Of the 33 zero-day vulnerabilities in enterprise-specific products, 20 targeted hardware appliances typically located at the network edge, such as VPNs, security gateways, and firewalls. Notable targets last year included Ivanti Cloud Services Appliance, Palo Alto Networks’ PAN-OS, Cisco Adaptive Security Appliance, and Ivanti Connect Secure VPN.

Targeted attacks against these network edge devices were one of a several key zero-day exploitation trends for 2024.

In fact, with a total of seven zero-days exploited in its products last year, Ivanti became the third most targeted vendor, after Microsoft and Google and ahead of Apple, which held the third spot in previous years.

There are several reasons why these products are attractive targets, aside from direct access from the internet in many cases. First, they are designed to connect various devices and users with high privileges. As such, they provide a great opportunity to perform lateral movement inside a network.

Secondly, these appliances run embedded operating systems so security teams can’t deploy their usual endpoint detection and response tools on them. This lack of visibility means that a compromise of such a device can go undiscovered for a long time.

Finally, according to GTIG, achieving remote code execution or privilege escalation on these devices is generally easier and doesn’t require complex exploit chains. As a result, attacks get more value from individual vulnerabilities, with less effort involved to develop working exploits.

The rise in network perimeter device exploitation was also observed by Google’s Mandiant division, which specializes in incident response investigations. In its own annual report, Mandiant noted that vulnerability exploits remained the top initial access method in 2024 and vulnerabilities in security and networking appliances were at the top of the list of exploited flaws.

Goals and motivations behind zero-day exploitation

Cyberespionage groups were responsible for the largest number of zero-days last year (17), with Chinese groups responsible for five, North Korea for five, Russia for one, and South Korea for one. North Korea is a special case because its APT groups engage in both cyberespionage and financially motivated crimes to fund the regime. Another two zero-day flaws were attributed to Russian groups that are not state affiliated but also engage in both financial crimes and cyberespionage.

Three zero days were used in cyberespionage attacks that did not tip sufficient information about the location of the attackers. CSVs were responsible for eight zero days, followed by non-state-backed financially motivated groups with five.

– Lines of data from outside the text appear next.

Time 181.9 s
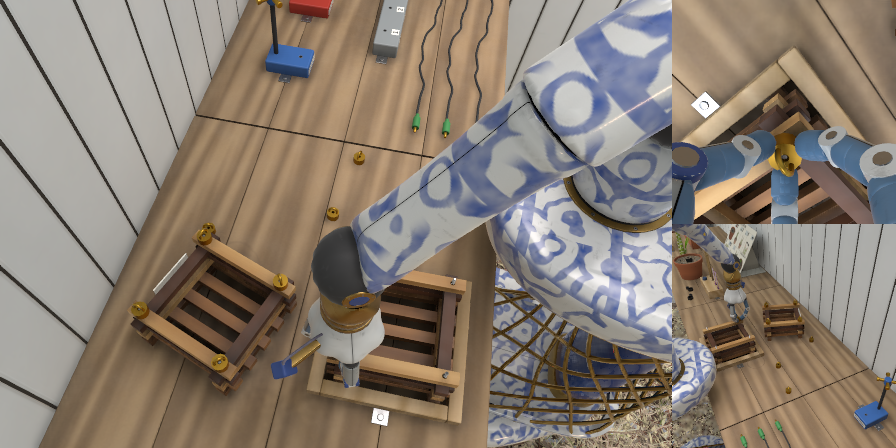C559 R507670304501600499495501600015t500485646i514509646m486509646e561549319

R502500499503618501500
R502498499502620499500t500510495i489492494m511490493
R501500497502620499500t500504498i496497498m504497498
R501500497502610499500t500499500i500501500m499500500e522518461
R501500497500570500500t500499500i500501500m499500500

“We attributed the exploitation of 34 zero-day vulnerabilities in 2024, just under half of the total 75 we identified in 2024,” the GTIG researchers wrote. “While the proportion of exploitation that we could attribute to a threat actor dipped slightly from our analysis of zero-days in 2023, it is still significantly higher than the ~30% we attributed in 2022.”

As far as the types of flaws goes, the most common source for vulnerabilities were use-after-free memory issues (8), followed by OS command injection (8), and cross-site scripting (XSS) issues (6). Command and code injections weaknesses were almost exclusively encountered on network and security appliances and software. Remote code execution and privilege escalation were the most common impacts of the zero-day flaws identified in 2024.

“Defending against zero-day exploitation continues to be a race of strategy and prioritization,” the GTIG team said. “Not only are zero-day vulnerabilities becoming easier to procure, but attackers finding use in new types of technology may strain less experienced vendors. While organizations have historically been left to prioritize patching processes based on personal or organizational threats and attack surfaces, broader trends can inform a more specific approach alongside lessons learned from major vendors’ mitigation efforts.”